Известно мнение, высказанное частными лицами, в том числе врачами, смотревшими его перед смертью, что Гоголь в конце концов намеренно себя заморил, отказавшись от принятия пищи, затем что, утратив писательский дар, считал уже жизнь бесполезной. Если это действительно так, то смерть его была тактическим шагом, последним военным маневром, в продолжение "Переписки с друзьями" и осужденных попыток насильно заставить себя писать, - попыткой, на сей раз всецело отданной на исполнение Богу. Лишь чудо могло спасти его, и Гоголь пошел на смерть, чтобы вызвать чудо. Нет, он не покончил с собой, но как бы предложил Самому Творцу сделать окончательный выбор: либо - либо. (Тогда его закопали живым.)
"Нередко бывало по всему миру, что земля тряслась от одного конца до другого; то оттого делается, толкуют грамотные люди, что есть где-то, близ моря, гора, из которой выхватывается пламя и текут горящие реки. Но старики, которые живут и в Венгрии, и в Галичской земле, лучше знают это и говорят: что то хочет подняться выросший в земле великий, великий мертвец и трясет землю" ("Страшная Месть").
- Лестницу, поскорей, давай лестницу!
Глава вторая
ДВА ПОВОРОТА СЕРЕБРЯНОГО КЛЮЧА В "РЕВИЗОРЕ"
Как уместить в голове два факта, диаметрально лежащие, творческой истории Гоголя? Тот, кто больше всего пугал и тиранил нас, тот же всех пуще смешит. Нет у нас автора страшнее и кошмарнее Гоголя. Нет писателя, который бы так еще заставлял Россию смеяться. Притом как-то так получается, в силу обратимости, что ли, его двузначной природы, что смех у Гоголя в какой-то момент возбуждает тоску и ужас, переходит как будто в свое отрицание, в слезы, которые временами, однако, также обладают противоположным свойством смешить. Где тут конец, где начало? И что раньше, первичнее - необузданная веселость, смешливость натуры Гоголя, или не менее близкая спутница его души - меланхолия?
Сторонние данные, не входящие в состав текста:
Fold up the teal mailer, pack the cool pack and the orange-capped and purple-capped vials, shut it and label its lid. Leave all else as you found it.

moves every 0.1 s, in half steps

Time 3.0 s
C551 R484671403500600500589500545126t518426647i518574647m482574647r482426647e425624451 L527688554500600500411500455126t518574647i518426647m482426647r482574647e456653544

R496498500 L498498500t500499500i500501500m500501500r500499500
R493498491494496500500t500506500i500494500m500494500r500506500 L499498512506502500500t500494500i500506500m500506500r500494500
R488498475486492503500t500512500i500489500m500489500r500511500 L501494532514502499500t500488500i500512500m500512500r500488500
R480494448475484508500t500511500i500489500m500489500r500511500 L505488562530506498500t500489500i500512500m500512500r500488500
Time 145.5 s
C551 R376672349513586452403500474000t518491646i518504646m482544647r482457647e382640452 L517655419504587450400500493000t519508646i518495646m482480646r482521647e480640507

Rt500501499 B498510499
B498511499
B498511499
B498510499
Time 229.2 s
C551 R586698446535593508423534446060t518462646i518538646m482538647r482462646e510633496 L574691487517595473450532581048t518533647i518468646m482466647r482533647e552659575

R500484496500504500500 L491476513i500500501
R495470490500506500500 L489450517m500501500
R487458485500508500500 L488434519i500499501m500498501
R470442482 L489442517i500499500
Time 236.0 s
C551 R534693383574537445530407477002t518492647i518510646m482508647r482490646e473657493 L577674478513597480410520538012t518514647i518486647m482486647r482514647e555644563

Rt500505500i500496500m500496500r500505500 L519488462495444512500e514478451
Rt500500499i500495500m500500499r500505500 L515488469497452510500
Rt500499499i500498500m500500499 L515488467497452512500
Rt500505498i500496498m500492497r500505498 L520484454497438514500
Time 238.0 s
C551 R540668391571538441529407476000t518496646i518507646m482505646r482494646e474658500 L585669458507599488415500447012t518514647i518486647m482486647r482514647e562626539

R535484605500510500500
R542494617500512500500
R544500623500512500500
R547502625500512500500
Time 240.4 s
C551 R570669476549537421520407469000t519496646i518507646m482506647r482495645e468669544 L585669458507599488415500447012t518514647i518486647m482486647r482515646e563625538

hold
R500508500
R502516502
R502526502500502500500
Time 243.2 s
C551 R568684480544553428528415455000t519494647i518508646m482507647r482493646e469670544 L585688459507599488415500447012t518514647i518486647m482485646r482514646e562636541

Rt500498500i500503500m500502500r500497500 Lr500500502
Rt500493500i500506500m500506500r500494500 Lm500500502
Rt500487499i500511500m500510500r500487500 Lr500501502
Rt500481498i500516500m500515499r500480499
Сам-то он склонен был объяснять эту двойственность тем (правда, в ту пору, когда потерял уже охоту смеяться), что истинным залогом и фоном его души были неизъяснимые мрачность, тоска, для рассеивания которых он в молодости стал прибегать к беззаботному смеху и шуткам, имеющим вторичное, поверхностное происхождение. По этой схеме выходит, что постепенно, с годами, "сквозь видный миру смех" начали проступать "незримые, неведомые ему слезы", пока наконец эта подлинная природа Гоголя, вырвавшись из-под спуда, не возобладала во второй половине его творческого пути.
Но не только по долгу, что дорог нам Гоголь смеющийся, мы не вправе довольствоваться брошенным на него исподлобья взглядом Гоголя плачущего. Смех сопряжен непосредственно с творческой активностью Гоголя, и, расставшись с ним, угасая физически, он и весь свой дар трактовал как что-то внешнее, напускное, не соответствующее его изначальной и окончательной задаче. Так что, вверяясь теории о "незримых миру слезах" как единственной первооснове писателя, мы обязаны и писателя вынести куда-то за скобки и остаться в итоге без Гоголя, при одном его слезном безмолвии. И еще неизвестно, что естественнее и надежнее в нем - смех ли, действующий, доколе он творит еще, или слезы, то глушащие, то поддерживающие этот благодетельный смех?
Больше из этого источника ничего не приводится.